Fisheye image dedistortion The right figure shows the result of dedistortion based on the distortion table. It can be seen that the dedistortion effect generally meets the requirements, such as the edge of the pillar, the edge of the calibration cloth, and the lane line are straight lines. However, the dedistortion effect is still poor in some areas, and the straight lines are not straight enough. This problem will appear more prominent in the bird's-eye view, and it is also an important reason for the uneven stitching of the coverage area. There may be several reasons: (1) The intersection point (principal point) of the camera optical axis and the imaging plane does not coincide with the center of the image plane, that is, in the intrinsic parameter matrix . (2) The focal length f given by the manufacturer is inaccurate (3) The distortion table given by the manufacturer has errors. In theory, camera calibration is a process of calculating the global optimal solution. It can be understood as follows: the intrinsic parameters can be not so accurate, and the obtained distortion table can also be not so accurate, but as long as the optimization target reprojection error is small, or the distortion is removed relatively cleanly, then this global optimal solution is acceptable. Therefore, the method of minimizing the reprojection error is used to obtain the internal parameters , and then the distortion table is used; in some scenes, some people use chessboards to calibrate the camera's internal parameters, and then use them in conjunction with the distortion table. These contents will be optimized later.

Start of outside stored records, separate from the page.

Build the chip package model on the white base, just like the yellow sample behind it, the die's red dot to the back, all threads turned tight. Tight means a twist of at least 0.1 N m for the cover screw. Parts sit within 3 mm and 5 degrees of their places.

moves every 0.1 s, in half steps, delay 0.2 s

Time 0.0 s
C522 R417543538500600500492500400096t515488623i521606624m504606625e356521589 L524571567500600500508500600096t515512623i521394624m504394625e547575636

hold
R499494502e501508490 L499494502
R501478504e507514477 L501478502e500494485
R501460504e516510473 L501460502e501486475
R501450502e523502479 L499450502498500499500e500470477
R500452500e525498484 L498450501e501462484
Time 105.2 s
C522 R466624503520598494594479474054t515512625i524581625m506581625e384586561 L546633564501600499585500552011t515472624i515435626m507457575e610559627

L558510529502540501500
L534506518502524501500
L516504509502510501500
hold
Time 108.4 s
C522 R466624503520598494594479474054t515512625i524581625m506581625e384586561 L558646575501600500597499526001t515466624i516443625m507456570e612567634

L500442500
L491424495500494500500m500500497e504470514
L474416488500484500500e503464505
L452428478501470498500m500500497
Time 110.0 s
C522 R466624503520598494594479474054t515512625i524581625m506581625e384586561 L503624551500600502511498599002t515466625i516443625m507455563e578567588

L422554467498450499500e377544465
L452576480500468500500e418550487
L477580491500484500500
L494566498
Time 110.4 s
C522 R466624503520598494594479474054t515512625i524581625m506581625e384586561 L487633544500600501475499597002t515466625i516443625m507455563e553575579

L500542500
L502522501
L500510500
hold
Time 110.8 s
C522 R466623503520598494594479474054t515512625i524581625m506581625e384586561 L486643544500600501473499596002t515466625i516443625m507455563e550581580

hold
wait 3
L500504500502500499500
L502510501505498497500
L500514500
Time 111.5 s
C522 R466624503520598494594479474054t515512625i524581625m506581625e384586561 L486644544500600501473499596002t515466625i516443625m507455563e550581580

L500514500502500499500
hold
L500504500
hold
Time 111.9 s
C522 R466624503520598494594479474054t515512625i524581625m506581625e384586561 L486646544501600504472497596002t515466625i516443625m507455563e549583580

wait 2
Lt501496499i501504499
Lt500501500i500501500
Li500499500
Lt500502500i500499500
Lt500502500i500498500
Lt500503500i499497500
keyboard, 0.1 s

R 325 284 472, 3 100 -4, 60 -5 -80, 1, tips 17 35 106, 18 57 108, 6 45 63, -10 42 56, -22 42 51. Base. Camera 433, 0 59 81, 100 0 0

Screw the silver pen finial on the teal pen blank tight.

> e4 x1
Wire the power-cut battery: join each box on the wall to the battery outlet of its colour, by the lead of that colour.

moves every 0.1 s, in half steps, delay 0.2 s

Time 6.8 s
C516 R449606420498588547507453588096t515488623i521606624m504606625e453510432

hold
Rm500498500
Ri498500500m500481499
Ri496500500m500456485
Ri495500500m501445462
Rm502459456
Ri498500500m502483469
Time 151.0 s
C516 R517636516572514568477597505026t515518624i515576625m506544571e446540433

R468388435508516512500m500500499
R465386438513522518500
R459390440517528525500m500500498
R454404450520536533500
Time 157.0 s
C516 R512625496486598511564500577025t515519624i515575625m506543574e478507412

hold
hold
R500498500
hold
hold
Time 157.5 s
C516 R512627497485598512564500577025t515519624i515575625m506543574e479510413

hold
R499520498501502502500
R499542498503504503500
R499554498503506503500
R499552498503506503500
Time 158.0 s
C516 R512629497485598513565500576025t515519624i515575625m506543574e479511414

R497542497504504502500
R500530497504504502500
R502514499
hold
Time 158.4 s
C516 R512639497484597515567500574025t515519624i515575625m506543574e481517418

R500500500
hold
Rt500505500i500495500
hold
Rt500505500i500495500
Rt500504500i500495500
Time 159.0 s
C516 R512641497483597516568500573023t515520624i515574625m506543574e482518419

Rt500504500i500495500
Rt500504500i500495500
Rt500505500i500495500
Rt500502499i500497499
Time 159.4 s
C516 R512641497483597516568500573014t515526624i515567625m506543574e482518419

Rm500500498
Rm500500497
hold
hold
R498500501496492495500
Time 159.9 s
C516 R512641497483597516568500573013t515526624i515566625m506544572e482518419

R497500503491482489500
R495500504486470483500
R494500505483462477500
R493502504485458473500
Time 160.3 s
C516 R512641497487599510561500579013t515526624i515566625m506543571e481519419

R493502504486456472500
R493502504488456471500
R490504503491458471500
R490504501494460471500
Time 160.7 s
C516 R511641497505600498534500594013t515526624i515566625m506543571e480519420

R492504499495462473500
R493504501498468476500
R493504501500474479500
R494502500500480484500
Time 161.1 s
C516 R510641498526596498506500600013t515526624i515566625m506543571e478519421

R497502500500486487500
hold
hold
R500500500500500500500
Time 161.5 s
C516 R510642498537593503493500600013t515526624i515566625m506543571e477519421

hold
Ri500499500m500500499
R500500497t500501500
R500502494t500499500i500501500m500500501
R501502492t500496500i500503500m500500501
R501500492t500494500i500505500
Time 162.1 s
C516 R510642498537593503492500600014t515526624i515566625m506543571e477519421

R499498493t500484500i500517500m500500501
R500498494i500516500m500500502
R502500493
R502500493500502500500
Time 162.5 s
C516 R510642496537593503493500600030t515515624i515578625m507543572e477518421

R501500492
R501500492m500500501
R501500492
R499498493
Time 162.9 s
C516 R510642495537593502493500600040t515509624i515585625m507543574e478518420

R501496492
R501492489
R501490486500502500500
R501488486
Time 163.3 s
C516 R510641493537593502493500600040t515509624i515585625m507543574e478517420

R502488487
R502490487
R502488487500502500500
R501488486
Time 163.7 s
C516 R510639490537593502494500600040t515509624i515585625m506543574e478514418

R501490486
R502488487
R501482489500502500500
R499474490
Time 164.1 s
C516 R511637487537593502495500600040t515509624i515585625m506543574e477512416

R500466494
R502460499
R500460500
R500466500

Four-way fisheye joint calibration The purpose of fisheye camera joint calibration is to obtain the pose relationship between the four fisheye cameras, and then put the captured images into the same coordinate system to obtain a panoramic view.

The schematic diagram of camera joint calibration is shown in the figure. The field of view of the panoramic bird's-eye view is a parameter given by humans and can be adjusted according to user preferences. The size of the chessboard on the calibration cloth, the size of the black grid, and the distance between the car and the calibration cloth are all known prior information. The scale relationship between the above prior information in the real world and the panoramic view is 1:1, that is, 1 pixel represents 1cm (of course, this scale can also be adjusted, and you can let one pixel represent n centimeters). The significance of doing this joint calibration is that you can know the coordinate relationship between the corner points of the chessboard in the image after the front, back, left, and right fisheye cameras are dedistorted, and the corresponding coordinate relationship between the corner points of the chessboard in the front, back, left, and right bird's-eye views. In this way, the entire image can be projected onto the corresponding bird's-eye view according to the projection transformation. In addition, since the four bird's-eye views are just spliced ​​together in the joint calibration, the above method is used to project all four images onto the bird's-eye view. In the ideal case without considering the error, they should be just spliced ​​together. The above is the idea of ​​joint calibration.